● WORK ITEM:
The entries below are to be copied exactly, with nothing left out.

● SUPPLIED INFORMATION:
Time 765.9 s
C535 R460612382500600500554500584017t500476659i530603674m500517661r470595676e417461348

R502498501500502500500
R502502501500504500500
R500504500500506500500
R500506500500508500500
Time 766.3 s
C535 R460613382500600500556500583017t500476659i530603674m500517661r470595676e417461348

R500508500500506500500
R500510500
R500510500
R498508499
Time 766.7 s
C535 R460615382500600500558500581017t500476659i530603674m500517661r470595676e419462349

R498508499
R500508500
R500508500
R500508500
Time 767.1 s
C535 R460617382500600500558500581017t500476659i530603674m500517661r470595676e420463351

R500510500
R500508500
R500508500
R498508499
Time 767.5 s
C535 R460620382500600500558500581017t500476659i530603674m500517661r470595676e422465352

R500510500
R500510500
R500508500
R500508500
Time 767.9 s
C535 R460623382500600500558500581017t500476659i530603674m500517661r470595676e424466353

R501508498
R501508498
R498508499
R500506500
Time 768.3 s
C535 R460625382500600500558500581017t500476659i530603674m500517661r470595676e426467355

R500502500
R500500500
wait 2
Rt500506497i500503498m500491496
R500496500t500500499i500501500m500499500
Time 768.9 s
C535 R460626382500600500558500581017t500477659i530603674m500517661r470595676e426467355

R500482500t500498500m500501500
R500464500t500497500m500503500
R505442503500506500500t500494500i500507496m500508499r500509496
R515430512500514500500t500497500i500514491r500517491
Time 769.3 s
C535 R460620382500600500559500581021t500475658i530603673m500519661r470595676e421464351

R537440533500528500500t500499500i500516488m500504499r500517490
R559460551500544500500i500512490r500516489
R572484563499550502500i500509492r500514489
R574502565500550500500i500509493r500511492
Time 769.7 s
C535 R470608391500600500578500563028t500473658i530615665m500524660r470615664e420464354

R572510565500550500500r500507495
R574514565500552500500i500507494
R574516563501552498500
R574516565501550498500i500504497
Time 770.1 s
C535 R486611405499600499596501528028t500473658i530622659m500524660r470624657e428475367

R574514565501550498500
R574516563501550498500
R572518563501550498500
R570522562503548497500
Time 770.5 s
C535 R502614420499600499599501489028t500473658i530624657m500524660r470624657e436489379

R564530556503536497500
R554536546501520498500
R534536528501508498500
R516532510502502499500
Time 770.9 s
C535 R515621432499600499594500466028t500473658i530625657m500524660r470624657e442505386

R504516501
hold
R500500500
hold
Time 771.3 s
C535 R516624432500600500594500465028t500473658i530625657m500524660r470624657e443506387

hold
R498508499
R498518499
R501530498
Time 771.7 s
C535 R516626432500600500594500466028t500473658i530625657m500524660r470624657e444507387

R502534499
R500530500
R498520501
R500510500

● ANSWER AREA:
Time 765.9 s
C535 R460612382500600500554500584017t500476659i530603674m500517661r470595676e417461348

R502498501500502500500
R502502501500504500500
R500504500500506500500
R500506500500508500500
Time 766.3 s
C535 R460613382500600500556500583017t500476659i530603674m500517661r470595676e417461348

R500508500500506500500
R500510500
R500510500
R498508499
Time 766.7 s
C535 R460615382500600500558500581017t500476659i530603674m500517661r470595676e419462349

R498508499
R500508500
R500508500
R500508500
Time 767.1 s
C535 R460617382500600500558500581017t500476659i530603674m500517661r470595676e420463351

R500510500
R500508500
R500508500
R498508499
Time 767.5 s
C535 R460620382500600500558500581017t500476659i530603674m500517661r470595676e422465352

R500510500
R500510500
R500508500
R500508500
Time 767.9 s
C535 R460623382500600500558500581017t500476659i530603674m500517661r470595676e424466353

R501508498
R501508498
R498508499
R500506500
Time 768.3 s
C535 R460625382500600500558500581017t500476659i530603674m500517661r470595676e426467355

R500502500
R500500500
wait 2
Rt500506497i500503498m500491496
R500496500t500500499i500501500m500499500
Time 768.9 s
C535 R460626382500600500558500581017t500477659i530603674m500517661r470595676e426467355

R500482500t500498500m500501500
R500464500t500497500m500503500
R505442503500506500500t500494500i500507496m500508499r500509496
R515430512500514500500t500497500i500514491r500517491
Time 769.3 s
C535 R460620382500600500559500581021t500475658i530603673m500519661r470595676e421464351

R537440533500528500500t500499500i500516488m500504499r500517490
R559460551500544500500i500512490r500516489
R572484563499550502500i500509492r500514489
R574502565500550500500i500509493r500511492
Time 769.7 s
C535 R470608391500600500578500563028t500473658i530615665m500524660r470615664e420464354

R572510565500550500500r500507495
R574514565500552500500i500507494
R574516563501552498500
R574516565501550498500i500504497
Time 770.1 s
C535 R486611405499600499596501528028t500473658i530622659m500524660r470624657e428475367

R574514565501550498500
R574516563501550498500
R572518563501550498500
R570522562503548497500
Time 770.5 s
C535 R502614420499600499599501489028t500473658i530624657m500524660r470624657e436489379

R564530556503536497500
R554536546501520498500
R534536528501508498500
R516532510502502499500
Time 770.9 s
C535 R515621432499600499594500466028t500473658i530625657m500524660r470624657e442505386

R504516501
hold
R500500500
hold
Time 771.3 s
C535 R516624432500600500594500465028t500473658i530625657m500524660r470624657e443506387

hold
R498508499
R498518499
R501530498
Time 771.7 s
C535 R516626432500600500594500466028t500473658i530625657m500524660r470624657e444507387

R502534499
R500530500
R498520501
R500510500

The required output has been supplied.